Existing criminology is insufficient to isolate barbarism. It is insufficient because the idea of "crime" in existing criminology is artificial, for what is called crime is really an infringement of "existing laws", whereas "laws" are very often a manifestation of barbarism and violence. Such are the prohibiting laws of different kinds which abound in modern life. The number of these laws is constantly growing in all countries and, owing to this, what is called crime is very often not a crime at all, for it contains no element of violence or harm. On the other hand, unquestionable crimes escape the field of vision of criminology, either because they have not recognized the form of crime or because they surpass a certain scale. In existing criminology there are concepts: a criminal man, a criminal profession, a criminal society, a criminal sect, and a criminal tribe, but there is no concept of a criminal state, or a criminal government, or criminal legislation. Consequently what is often regarded as "political" activity is in fact a criminal activity.

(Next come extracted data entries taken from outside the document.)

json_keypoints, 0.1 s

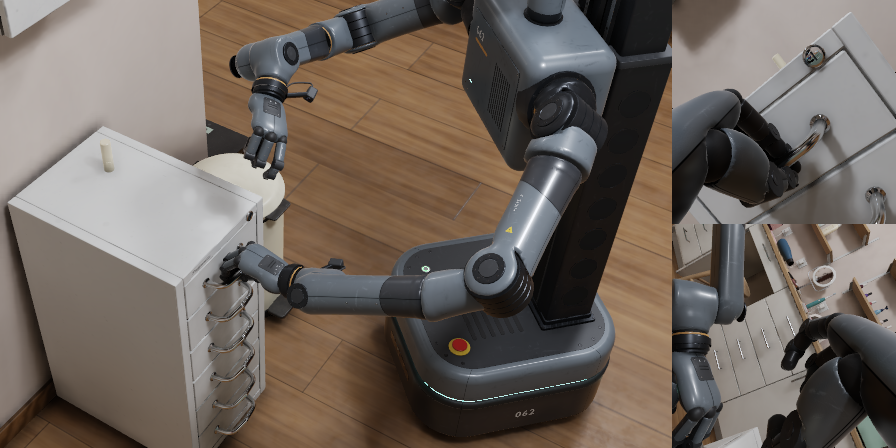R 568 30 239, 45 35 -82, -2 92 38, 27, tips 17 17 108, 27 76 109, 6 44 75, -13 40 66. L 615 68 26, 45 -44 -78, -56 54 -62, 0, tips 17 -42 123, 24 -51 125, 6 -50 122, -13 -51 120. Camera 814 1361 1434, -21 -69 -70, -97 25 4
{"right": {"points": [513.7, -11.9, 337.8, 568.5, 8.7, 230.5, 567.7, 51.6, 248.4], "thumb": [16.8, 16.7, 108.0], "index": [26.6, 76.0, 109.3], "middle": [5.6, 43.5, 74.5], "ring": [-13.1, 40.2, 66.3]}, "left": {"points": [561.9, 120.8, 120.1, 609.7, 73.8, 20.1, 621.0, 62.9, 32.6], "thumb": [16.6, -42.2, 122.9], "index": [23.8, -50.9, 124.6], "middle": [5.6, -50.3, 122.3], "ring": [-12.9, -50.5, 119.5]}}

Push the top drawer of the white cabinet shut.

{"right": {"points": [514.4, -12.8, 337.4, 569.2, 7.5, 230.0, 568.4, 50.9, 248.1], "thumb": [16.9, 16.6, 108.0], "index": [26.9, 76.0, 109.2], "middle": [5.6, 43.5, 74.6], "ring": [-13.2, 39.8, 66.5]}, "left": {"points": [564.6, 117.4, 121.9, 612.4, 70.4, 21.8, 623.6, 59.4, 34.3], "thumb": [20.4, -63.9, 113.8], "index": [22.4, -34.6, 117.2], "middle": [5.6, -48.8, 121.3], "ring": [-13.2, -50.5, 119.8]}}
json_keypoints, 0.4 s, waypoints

This limitation of the field of vision of criminology together with the absence of an exact and permanent definition of the concept of crime is one of the chief characteristics of our culture.

 
P. D. Ouspensky
 

Yeah, I've got violence in me, but no negative violence. My violence is the violence of the free man who refuses to knuckle under. Creation is violent. Life is violent. Birth is a violent process. Tempests and earthquakes are violent movements of nature. My violence is the violence of life. It is not violence against nature, like the violence of the state, which sends your kids to the slaughterhouse, deadens your minds, and drives out your souls!